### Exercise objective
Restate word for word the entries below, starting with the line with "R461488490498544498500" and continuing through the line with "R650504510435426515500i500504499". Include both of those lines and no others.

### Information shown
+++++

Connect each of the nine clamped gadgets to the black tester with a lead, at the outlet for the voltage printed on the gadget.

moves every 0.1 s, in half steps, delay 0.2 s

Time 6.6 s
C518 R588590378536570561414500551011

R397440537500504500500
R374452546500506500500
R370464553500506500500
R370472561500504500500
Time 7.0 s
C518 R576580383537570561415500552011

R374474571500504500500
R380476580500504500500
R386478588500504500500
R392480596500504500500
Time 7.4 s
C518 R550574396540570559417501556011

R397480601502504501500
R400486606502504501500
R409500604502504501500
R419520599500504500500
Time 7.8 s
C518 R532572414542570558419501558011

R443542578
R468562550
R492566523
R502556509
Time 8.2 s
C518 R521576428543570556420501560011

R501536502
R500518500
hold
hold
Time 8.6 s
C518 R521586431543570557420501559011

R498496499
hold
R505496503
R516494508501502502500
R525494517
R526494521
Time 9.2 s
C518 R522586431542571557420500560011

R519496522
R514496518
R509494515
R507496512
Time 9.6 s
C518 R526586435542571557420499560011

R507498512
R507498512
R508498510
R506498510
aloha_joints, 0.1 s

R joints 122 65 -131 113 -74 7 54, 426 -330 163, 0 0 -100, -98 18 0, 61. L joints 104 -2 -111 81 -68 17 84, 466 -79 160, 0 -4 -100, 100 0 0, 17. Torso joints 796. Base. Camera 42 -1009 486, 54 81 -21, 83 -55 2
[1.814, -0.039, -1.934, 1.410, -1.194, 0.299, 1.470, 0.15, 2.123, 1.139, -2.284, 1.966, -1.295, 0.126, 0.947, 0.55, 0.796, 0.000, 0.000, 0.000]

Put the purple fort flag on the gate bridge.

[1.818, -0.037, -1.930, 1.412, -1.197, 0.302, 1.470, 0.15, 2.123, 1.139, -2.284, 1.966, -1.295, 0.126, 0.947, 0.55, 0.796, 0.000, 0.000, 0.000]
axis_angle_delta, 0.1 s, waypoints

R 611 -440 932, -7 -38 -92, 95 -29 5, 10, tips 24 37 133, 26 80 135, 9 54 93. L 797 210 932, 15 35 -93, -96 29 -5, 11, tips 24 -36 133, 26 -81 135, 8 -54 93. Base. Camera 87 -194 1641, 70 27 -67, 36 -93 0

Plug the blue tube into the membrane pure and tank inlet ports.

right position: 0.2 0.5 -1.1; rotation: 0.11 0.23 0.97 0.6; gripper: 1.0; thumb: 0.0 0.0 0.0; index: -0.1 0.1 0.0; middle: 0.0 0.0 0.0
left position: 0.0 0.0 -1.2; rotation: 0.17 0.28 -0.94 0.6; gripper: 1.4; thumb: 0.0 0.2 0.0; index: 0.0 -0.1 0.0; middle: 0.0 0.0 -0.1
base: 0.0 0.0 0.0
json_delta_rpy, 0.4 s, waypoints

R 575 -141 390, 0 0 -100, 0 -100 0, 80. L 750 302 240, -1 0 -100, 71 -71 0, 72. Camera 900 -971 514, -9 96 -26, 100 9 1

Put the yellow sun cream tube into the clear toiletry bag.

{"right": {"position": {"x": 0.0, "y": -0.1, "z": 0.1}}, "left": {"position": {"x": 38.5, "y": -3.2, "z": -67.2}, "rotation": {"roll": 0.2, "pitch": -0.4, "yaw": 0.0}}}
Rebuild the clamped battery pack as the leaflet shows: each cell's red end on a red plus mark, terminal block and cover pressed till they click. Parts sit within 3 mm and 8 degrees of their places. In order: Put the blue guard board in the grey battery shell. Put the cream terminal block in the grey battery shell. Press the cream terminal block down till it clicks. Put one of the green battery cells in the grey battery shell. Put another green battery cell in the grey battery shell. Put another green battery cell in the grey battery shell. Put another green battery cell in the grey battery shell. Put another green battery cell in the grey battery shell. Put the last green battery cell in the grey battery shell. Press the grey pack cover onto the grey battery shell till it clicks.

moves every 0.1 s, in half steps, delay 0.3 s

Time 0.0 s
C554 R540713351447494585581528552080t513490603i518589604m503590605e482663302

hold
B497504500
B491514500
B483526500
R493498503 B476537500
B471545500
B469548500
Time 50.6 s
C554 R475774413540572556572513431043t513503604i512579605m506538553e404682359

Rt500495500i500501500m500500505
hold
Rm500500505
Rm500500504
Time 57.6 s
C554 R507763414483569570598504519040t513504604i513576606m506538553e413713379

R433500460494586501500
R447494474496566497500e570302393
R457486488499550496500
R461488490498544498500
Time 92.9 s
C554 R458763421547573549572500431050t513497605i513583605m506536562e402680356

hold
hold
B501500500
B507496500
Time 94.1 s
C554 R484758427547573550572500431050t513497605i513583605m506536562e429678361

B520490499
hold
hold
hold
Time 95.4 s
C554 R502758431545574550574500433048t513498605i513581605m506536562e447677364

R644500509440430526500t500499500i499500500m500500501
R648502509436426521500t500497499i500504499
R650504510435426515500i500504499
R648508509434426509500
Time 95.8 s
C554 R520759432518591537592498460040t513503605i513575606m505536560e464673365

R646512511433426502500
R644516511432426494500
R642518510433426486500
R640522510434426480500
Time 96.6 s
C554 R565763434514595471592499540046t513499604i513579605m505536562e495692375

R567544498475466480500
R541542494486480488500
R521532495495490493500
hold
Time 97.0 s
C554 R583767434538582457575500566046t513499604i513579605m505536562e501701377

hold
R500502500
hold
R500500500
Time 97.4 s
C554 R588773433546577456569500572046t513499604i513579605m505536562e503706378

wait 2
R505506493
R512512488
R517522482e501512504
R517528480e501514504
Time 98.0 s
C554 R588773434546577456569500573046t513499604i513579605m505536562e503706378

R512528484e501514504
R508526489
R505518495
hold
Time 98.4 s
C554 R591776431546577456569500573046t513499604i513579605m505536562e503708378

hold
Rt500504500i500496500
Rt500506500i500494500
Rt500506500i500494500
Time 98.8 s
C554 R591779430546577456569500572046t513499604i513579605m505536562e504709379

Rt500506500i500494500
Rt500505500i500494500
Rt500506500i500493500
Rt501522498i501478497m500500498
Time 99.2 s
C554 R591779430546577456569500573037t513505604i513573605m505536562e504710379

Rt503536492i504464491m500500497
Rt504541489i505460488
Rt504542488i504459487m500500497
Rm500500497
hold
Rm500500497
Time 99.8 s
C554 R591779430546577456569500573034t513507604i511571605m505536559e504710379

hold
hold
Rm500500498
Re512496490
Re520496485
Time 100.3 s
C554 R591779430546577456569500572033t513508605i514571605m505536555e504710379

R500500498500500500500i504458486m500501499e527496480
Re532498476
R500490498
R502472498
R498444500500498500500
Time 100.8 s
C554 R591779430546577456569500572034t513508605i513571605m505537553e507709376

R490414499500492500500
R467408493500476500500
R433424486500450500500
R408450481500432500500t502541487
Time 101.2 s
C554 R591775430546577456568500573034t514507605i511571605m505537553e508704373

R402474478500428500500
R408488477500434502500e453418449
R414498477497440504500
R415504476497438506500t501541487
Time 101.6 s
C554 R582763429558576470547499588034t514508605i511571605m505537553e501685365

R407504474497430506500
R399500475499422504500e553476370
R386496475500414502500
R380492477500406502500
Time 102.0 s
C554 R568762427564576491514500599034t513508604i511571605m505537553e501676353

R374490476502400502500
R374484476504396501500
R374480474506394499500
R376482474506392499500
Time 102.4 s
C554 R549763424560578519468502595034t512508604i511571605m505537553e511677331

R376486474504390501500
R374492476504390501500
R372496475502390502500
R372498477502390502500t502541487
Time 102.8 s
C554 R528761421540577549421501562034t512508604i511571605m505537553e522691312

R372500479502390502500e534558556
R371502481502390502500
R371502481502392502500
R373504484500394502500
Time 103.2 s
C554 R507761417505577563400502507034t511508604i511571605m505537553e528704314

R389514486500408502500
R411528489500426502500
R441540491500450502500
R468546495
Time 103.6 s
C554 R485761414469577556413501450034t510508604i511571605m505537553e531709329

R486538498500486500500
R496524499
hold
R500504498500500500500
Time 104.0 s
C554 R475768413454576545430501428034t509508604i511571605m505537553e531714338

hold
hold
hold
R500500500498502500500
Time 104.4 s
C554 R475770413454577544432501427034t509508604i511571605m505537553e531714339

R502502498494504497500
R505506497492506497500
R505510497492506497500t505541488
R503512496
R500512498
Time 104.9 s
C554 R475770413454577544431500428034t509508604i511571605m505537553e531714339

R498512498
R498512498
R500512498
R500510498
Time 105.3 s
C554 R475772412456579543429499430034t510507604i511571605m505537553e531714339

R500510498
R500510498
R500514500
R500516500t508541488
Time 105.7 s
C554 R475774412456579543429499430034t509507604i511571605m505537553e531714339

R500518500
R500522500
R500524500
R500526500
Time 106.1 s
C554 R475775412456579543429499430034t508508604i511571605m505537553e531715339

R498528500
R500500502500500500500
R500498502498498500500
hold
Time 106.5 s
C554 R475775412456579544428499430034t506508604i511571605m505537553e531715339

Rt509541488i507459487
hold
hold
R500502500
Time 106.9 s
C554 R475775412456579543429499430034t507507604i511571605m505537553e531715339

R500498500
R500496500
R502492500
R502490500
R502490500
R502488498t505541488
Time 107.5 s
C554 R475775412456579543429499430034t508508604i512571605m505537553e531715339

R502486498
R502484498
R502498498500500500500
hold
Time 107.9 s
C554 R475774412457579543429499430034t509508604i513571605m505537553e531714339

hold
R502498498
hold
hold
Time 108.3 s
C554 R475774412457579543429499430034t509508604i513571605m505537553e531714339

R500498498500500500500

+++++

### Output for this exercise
R461488490498544498500
Time 92.9 s
C554 R458763421547573549572500431050t513497605i513583605m506536562e402680356

hold
hold
B501500500
B507496500
Time 94.1 s
C554 R484758427547573550572500431050t513497605i513583605m506536562e429678361

B520490499
hold
hold
hold
Time 95.4 s
C554 R502758431545574550574500433048t513498605i513581605m506536562e447677364

R644500509440430526500t500499500i499500500m500500501
R648502509436426521500t500497499i500504499
R650504510435426515500i500504499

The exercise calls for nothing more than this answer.